日中正常化は日本の側から言えば「日本は中国と関係を樹立することで、米国とソ連に対して外交カードを手にすることが出来た」(中国人民解放軍機関紙「解放軍報」)のであり、中国は中国で、日本を抱き込むことで、米国とソ連に対して、日本カードを切ることに成功したのです。なかでもソ連が日本を念頭において、画策していた「全アジア集団安保構想」に対する痛打となったことは間違いない。

つまり日中「和解」とは一台湾の問題ではなく、戦後日本が始めて参加した大国のパワーゲームそのものだったのです

1969年、米国外交論文誌「フォーリン・アフェアーズ」にニクソンは論文を掲載し、世界に存在する5大パワーとして、米国、ソ連、欧州、日本、中国を挙げて、これら大国間の関係調整を通じて、ベトナム以後の新たな国際新秩序の実現を求めることを提唱しました。

それから3年、北京で、田中と会見した毛沢東は「田中先生、日本には4つの敵があります。それは米国であり、ソ連であり、ヨーロッパであり、最後が中国です」と語りかけたのです。ニクソンも毛沢東も世界の運命を決める5大国間の組み合わせを念頭において、今後の国際問題を考えていたのです。

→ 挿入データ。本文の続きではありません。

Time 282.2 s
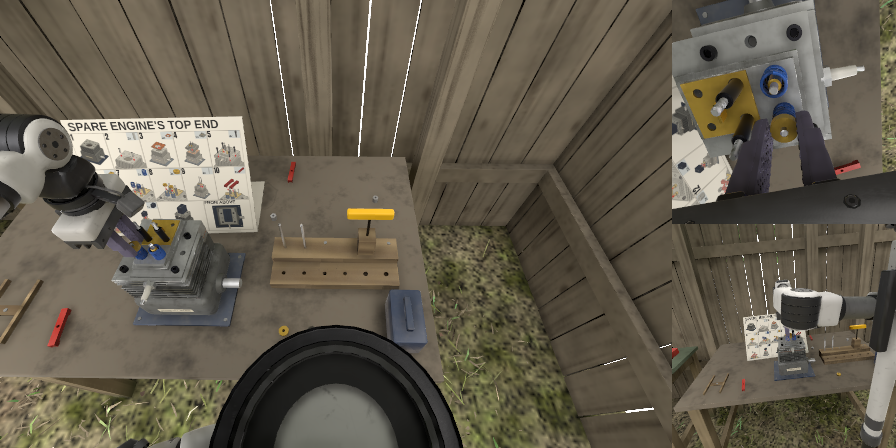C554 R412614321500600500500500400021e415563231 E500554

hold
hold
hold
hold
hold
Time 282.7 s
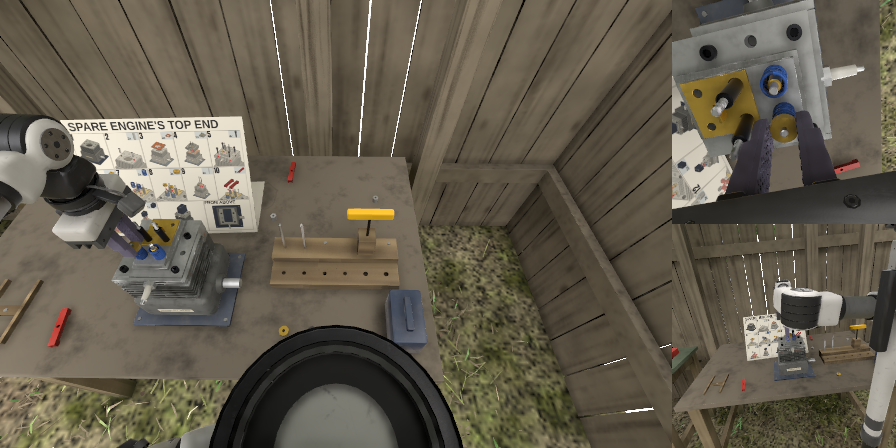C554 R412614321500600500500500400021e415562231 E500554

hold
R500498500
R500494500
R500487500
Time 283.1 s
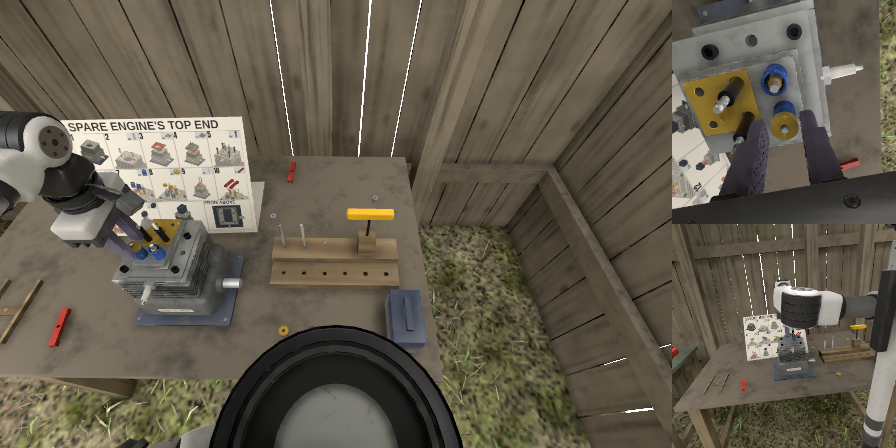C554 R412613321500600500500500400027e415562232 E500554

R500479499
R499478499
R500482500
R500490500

それは毛の若き日の論文から引用して言えば「誰が我々の味方なのか、誰が我々の敵なのか」という問いかけでもあったのです。

角栄死して、17年。米中「同盟」を背景にして新しいパワーゲームが始まりました。
日本はこの歴史の舞台で有力なパワーになることができるのかどうか。
民主党党首選挙が近づいてきました。私たちは間違いなく歴史の節目に立っているのです。